We returned home a week later and found the tree in our back yard was a burgeoning umbrella of lime-green feathers, the roots now a complete hairy claw clutching at the foundations under the house. I sensed apprehension in the long grass that knocked in the wind against the paling fence. A hoop of climbing rose had fallen from a rotting trellis that arched from the side of the house to the fence. The overgrownness had made the garden come alive. Dad didn’t bother to enquire about our absence. There was no mention or inkling of any interest in where we’d been.
I could still feel the cushion of his affection holding me in the cup of the tree, but I felt the elastic between us was stretching and pulling us further apart. Also I felt he was more eager for my mother, and I was eager for him to want my mother. Or impatient for my mother to behave as she had when she first found him in the tree, when she had slept with the mattress of foliage by her side, when she had paced the base of the tree, when we had found her asleep by the trunk. I wanted to see that longing again because it had made me feel safe. My mother walked out into the back yard. She had just seen the hairy claw under the house. She thrust her face up to the tree. I could feel her eyes searing through the leaves. The tree breathed, I felt it. It sighed and she ran up the back stairs, forgetting how lethal they were, and she shut the door hard.
Then I saw the mule-like legs of Gladys, step-stepping down the drive, like a donkey picking its way along a stony path. Over her arm was the communion dress, the white of it muted by the dense green light radiating from the poincianna tree. Down the driveway she kept pick, picking. She stared up as she came into the back yard, into the realm of the tree, because the tree was a sight to behold. It was like another life form multiplying.

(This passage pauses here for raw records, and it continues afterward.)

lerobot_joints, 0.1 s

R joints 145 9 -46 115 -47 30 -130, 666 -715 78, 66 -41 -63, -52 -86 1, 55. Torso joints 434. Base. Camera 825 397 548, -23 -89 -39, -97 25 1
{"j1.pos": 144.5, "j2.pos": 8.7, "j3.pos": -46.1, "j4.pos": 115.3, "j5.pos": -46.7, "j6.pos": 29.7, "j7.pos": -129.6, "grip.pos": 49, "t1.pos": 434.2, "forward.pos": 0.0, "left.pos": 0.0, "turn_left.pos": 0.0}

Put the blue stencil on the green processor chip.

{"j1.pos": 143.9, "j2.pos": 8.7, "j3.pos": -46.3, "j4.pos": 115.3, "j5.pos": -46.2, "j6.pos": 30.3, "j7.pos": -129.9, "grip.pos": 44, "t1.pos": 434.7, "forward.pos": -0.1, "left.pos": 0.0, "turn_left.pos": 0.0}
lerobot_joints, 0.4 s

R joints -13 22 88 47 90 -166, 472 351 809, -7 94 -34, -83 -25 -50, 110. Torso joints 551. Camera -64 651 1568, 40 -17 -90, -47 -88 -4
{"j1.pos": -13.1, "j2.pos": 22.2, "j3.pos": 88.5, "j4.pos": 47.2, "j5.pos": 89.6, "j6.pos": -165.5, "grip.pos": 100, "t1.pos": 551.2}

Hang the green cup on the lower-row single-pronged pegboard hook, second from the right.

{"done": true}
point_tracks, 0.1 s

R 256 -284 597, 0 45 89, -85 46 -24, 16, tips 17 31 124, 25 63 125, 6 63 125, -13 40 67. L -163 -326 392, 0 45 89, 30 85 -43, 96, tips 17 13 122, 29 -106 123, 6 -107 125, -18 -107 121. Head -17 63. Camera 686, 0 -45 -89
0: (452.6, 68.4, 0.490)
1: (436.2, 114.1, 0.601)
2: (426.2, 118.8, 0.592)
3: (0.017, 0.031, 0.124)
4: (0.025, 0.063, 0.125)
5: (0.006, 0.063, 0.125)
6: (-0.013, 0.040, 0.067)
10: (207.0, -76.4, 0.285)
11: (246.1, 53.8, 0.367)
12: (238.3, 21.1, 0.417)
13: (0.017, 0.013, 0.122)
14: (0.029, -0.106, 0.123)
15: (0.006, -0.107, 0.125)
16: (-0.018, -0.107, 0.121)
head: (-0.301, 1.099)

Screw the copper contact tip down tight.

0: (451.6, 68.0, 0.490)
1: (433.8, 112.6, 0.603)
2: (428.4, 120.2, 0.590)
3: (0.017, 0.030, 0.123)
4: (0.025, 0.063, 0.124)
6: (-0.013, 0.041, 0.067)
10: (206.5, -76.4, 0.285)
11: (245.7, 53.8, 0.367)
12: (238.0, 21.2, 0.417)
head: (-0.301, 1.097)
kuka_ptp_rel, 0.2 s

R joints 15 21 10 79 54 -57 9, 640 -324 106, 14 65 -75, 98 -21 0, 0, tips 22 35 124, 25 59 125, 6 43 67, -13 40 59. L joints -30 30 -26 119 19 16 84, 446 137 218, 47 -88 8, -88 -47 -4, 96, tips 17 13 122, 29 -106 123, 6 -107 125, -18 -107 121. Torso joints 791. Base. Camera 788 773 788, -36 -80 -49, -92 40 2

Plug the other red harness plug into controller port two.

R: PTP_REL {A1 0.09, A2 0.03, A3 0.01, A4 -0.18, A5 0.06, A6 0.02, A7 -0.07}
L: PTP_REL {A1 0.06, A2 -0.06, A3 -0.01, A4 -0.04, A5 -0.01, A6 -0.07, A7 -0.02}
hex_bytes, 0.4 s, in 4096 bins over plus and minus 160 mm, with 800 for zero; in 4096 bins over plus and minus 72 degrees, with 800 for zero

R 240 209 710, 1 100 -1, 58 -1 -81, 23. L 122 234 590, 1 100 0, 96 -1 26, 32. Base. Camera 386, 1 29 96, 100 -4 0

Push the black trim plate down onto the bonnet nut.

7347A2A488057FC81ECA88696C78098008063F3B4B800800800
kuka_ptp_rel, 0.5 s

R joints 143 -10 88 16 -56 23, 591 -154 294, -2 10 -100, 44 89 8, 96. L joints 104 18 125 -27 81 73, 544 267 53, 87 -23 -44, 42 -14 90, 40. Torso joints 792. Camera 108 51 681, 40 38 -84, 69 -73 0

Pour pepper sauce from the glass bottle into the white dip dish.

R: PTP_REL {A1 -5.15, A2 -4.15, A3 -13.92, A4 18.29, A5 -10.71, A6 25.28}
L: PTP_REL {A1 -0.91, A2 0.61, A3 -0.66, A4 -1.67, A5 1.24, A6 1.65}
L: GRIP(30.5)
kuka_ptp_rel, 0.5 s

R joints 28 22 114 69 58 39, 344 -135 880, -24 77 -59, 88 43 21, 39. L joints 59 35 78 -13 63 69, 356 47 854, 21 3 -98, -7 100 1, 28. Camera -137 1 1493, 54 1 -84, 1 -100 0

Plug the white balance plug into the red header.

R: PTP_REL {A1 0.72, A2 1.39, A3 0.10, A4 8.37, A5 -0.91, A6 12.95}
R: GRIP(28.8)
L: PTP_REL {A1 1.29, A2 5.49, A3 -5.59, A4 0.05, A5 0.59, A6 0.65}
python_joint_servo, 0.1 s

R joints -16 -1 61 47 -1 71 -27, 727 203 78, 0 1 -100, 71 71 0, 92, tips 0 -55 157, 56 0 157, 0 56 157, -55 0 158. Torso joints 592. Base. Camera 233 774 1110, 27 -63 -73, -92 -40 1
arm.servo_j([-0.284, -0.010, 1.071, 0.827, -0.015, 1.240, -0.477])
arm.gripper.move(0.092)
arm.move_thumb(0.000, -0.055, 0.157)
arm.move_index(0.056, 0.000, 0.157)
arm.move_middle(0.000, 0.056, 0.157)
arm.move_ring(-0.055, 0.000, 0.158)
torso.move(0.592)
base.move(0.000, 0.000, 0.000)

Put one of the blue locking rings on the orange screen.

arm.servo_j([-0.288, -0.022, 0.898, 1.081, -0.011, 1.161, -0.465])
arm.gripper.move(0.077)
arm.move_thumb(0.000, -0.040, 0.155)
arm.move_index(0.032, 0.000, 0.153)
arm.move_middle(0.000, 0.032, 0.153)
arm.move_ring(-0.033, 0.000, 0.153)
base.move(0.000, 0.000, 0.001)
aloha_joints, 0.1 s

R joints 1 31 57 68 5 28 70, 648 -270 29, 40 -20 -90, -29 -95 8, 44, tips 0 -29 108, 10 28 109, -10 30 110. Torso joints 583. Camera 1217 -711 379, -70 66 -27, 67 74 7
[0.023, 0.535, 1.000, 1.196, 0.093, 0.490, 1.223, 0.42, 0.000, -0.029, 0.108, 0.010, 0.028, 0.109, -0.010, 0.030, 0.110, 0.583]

The tap root ran its reckless course towards the house and a smaller vein snaked away from the trunk towards the clothes line. Each finger of the tree’s roots looked as if it could rub out any part of us, push out a wall, lift the clothes line, pluck us from earth, curl a tentacle around us. It felt so thin, the house and its walls, like it would only take one surge from the tree to consume it. The tree had power and weight and it was going to destroy us. Gladys looked shocked, amazed, furious and satiated all at once.
I wanted to stop her going any further, but too late, she donkey-stepped across the cracking path, and I knew if Gladys saw the hairy claw under the house we’d be doomed. There was complicity between us and the drain man, even, but if an outsider witnessed the damage, it would exist properly. I only then realized the severity of it as Gladys’s nose turned to the ground and followed the roots towards the house. I knew then we were done for. She step-stepped closer to the house and dared to stretch her neck through the opening that led under the house. I could tell by the way her shoulders flexed back that she had seen the gnarled hand of the tree grabbing for the foundations. She had seen it all right and made it real.
By the time I got to the bottom of the tree Gladys was gone. Mum caught sight of her tail as it disappeared around the edge of the garage. ‘What’s that old hawk up to?’ she said. Standing below her at the bottom of the steps, I pointed under the house to the evidence that proved our collective madness. The unbelievable sight of the tree’s roots strangling the wooden stumps of the house.
‘She saw,’ I said.
‘I don’t care,’ Mum replied, but I knew she did and she would when Gladys took whatever action it was I knew she would inevitably take.